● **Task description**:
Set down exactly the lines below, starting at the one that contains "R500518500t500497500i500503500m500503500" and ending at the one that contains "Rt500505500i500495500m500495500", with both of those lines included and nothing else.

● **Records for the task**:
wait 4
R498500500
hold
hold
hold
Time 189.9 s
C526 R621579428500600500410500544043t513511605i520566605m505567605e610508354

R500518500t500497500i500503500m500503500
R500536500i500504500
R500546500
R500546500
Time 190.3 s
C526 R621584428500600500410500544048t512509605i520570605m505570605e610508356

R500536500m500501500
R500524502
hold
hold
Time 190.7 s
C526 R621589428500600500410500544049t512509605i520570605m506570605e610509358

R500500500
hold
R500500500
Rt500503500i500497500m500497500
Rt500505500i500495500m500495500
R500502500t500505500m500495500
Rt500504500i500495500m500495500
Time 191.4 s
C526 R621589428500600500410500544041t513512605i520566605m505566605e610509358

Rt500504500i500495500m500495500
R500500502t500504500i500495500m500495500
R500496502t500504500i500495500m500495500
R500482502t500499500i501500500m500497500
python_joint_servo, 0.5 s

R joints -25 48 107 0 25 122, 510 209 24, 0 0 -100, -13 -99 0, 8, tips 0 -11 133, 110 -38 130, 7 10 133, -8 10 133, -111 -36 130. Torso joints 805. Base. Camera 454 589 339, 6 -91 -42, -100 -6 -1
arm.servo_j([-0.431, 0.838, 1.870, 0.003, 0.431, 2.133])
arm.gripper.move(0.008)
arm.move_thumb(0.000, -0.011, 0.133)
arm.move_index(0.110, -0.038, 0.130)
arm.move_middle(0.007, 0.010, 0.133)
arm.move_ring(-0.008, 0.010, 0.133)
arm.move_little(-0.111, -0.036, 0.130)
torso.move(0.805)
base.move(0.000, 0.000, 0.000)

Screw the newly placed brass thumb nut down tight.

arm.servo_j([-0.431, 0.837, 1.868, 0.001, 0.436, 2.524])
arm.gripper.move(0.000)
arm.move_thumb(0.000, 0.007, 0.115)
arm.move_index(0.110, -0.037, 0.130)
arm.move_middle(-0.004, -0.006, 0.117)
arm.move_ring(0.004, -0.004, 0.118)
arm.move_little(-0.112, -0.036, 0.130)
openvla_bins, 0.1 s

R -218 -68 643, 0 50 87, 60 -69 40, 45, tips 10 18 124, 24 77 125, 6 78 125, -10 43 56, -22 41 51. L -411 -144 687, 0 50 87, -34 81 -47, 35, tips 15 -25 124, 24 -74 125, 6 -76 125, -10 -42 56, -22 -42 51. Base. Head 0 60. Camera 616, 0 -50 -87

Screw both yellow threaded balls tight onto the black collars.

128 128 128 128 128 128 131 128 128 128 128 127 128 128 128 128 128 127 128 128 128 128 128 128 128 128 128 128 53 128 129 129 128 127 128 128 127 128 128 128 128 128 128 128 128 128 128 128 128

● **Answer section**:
R500518500t500497500i500503500m500503500
R500536500i500504500
R500546500
R500546500
Time 190.3 s
C526 R621584428500600500410500544048t512509605i520570605m505570605e610508356

R500536500m500501500
R500524502
hold
hold
Time 190.7 s
C526 R621589428500600500410500544049t512509605i520570605m506570605e610509358

R500500500
hold
R500500500
Rt500503500i500497500m500497500
Rt500505500i500495500m500495500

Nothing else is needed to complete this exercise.